Charlie reached out to her father.

She placed her palm flat to the side of the casket. She felt stupid for doing this, but she had to ask, “What do I do now, Daddy?”

Charlie waited.

For the first time in forty-one years, Rusty did not have the answer.





17


Charlie walked around the Memory Chapel with a glass of wine in her hand. Only her father would specify that alcohol be served at his funeral. There was hard liquor at the bar, but at noon, it was too early for most, which was the first problem with Rusty’s speedy funeral plans. The second problem was one that Sam had spotted early on: the sightseers, the hypocrites.

Charlie felt bad for painting some of her former friends with this same brush. She couldn’t blame them for choosing Ben over her. She would have chosen Ben, too. In a week or a month or maybe next year, their silent presence, their kind nods and smiles, would mean something, but right now, all she could concentrate on was the assholes.

The townsfolk who had reviled Rusty for his liberal do-gooder ways were out in force. Judy Willard, who had called Rusty a murderer for representing an abortion facility. Abner Coleman, who had called him a bastard for representing a murderer. Whit Fieldman, who had called him a traitor for representing a bastard. The list could go on, but Charlie was too disgusted to go through it.
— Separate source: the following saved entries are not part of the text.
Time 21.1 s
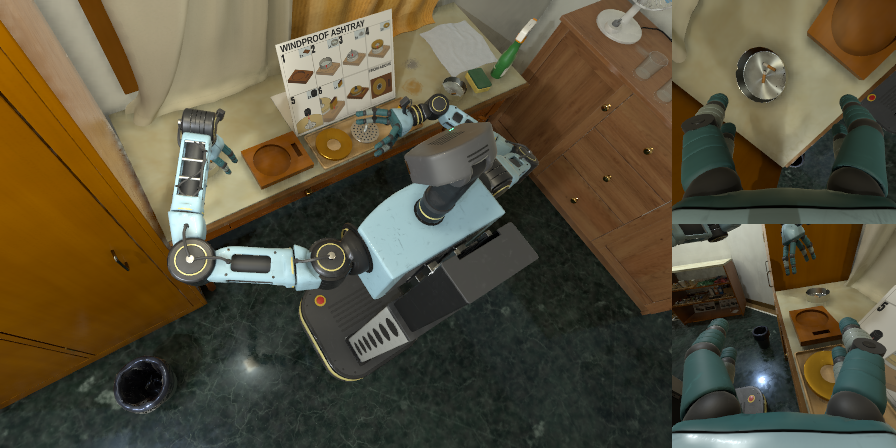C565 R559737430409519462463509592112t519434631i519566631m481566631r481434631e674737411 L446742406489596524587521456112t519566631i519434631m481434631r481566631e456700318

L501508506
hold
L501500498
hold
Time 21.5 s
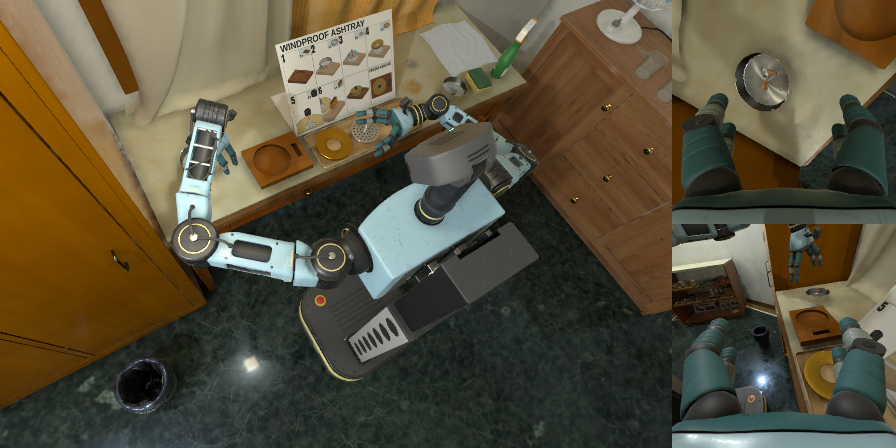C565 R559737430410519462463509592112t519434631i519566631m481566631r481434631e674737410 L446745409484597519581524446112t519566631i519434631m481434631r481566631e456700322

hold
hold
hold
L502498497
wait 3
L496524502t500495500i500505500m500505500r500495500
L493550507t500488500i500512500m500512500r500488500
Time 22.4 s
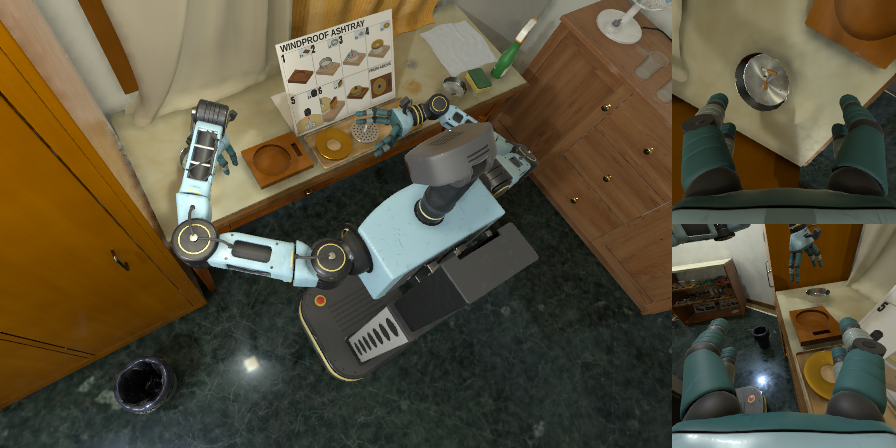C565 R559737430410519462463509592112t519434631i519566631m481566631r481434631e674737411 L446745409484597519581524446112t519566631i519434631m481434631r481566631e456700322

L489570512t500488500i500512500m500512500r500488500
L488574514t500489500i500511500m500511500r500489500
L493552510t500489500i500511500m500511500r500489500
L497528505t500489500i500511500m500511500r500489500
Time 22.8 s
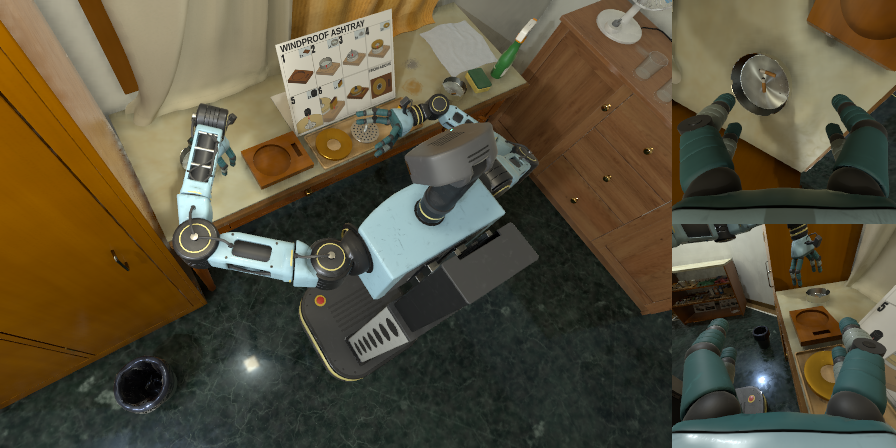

The worst offender was Ken Coin. The pustulant cocksucker stood at the center of a group of minions from the district attorney’s office. Kaylee Collins was front and center. The young woman who was probably cheating with Charlie’s husband didn’t seem to get that she might not be wanted here. Then again, the entire legal community was treating this as a social occasion. Coin was obviously telling a story about Rusty, some kind of courtroom antic her father had pulled. Charlie watched Kaylee throw back her head and laugh. She tossed her long, blonde hair out of her eyes. She did that intimate thing that women do where they reach out and touch a man’s arm in a way that only the man’s wife could tell was inappropriate.

Charlie drank her wine, wishing it was acid she could throw in the woman’s face.

Her phone started to ring. She walked toward an empty corner, answering it right before voicemail picked up.

“It’s me,” Mason Huckabee said.

Charlie turned her back to the room, guilt manifesting itself in shame. “I told you not to call me.”

“I’m sorry. I had to talk to you.”

“No, you didn’t,” she told him. “Listen to me very carefully: What happened between us was the worst mistake of my life. I love my husband. I am not interested in you. I don’t want to talk to you. I don’t want anything to do with you, and if you call me again, I will slap you with a restraining order and make sure the state board of education knows that you’ve got a record against you for harassing a woman. Is that what you want?”